The concept of experience replay is saving our experiences in our replay buffer. We select at random to break the correlation between consecutive samples, right?
Yes that is a major benefit of using a replay buffer.
A secondary benefit is the ability to use the same sample more than once. This can lead to beter sample efficiency, although that is not guaranteed.
What would happen if we calculate our loss using just one experience instead of a mini-batch of experiences?
The algorithm is still valid, but the gradient estimate for the update step would be based on a single record of [state, action, reward, next state]. This would be a high variance update process, with many steps in wrong directions, but in expectation over many steps you should still see a correct gradient. You would probably need to compensate for the high variance per sample by reducing the learning rate.

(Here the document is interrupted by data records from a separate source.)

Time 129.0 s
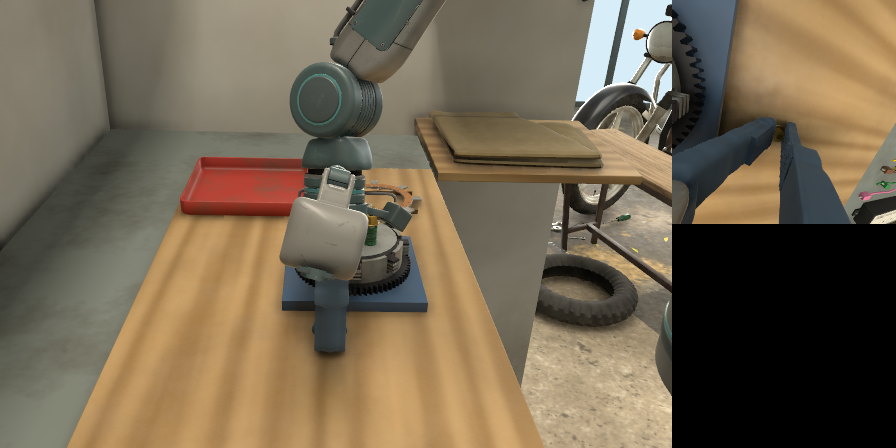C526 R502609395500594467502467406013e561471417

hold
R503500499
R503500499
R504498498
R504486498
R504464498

In addition, assuming the standard approach of collecting one time step then making one update to DQN neural network, each piece of experience would only be used once on average before being discarded.
These two effects will likely combine such that the learning process would not be very sample efficient.
The size of the minibatch is one of many hyperparameters you can change in DQN. It might be the case for some problems that choosing a low minibatch size is helpful, provided other adjustments (such as a lower learning rate) are made along with it. If you are not sure, you mostly have to try and see.
In my experience on a small range of problems, a moderate size of minibatch - ranging from 10 to 100 - has worked the best in terms of end results of high scoring agents. However, I have not spent a long time trying to make low batch sizes work.